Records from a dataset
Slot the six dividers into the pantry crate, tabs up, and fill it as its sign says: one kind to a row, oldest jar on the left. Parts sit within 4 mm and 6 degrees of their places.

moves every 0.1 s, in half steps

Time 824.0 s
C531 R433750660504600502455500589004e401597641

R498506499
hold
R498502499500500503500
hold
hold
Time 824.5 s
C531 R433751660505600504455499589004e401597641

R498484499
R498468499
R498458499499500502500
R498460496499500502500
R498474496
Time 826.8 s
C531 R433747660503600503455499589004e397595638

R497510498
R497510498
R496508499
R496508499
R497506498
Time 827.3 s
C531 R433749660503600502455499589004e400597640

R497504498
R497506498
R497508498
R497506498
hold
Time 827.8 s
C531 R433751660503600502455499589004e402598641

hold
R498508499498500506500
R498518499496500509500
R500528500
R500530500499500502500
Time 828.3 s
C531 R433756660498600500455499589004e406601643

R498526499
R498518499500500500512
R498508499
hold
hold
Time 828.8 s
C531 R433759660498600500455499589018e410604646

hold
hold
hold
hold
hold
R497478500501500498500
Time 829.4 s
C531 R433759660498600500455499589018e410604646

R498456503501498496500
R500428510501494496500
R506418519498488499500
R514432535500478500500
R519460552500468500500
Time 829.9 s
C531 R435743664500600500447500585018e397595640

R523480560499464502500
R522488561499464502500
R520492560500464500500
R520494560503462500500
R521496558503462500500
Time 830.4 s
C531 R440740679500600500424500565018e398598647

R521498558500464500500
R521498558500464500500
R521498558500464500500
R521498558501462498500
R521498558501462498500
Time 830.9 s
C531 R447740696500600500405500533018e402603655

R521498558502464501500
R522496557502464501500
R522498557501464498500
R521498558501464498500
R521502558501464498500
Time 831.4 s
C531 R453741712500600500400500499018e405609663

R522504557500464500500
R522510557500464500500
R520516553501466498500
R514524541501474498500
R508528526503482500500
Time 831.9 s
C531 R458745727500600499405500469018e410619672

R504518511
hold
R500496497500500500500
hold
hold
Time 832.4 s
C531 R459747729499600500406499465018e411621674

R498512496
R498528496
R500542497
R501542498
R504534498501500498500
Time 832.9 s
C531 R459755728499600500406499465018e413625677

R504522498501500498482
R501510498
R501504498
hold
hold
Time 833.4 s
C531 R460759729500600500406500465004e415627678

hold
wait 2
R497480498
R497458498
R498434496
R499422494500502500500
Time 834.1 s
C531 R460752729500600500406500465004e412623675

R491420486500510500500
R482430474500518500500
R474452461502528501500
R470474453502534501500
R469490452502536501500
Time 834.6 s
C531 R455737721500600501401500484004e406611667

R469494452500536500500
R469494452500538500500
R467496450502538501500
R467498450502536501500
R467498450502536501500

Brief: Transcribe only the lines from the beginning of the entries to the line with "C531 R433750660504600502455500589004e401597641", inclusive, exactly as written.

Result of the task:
Slot the six dividers into the pantry crate, tabs up, and fill it as its sign says: one kind to a row, oldest jar on the left. Parts sit within 4 mm and 6 degrees of their places.

moves every 0.1 s, in half steps

Time 824.0 s
C531 R433750660504600502455500589004e401597641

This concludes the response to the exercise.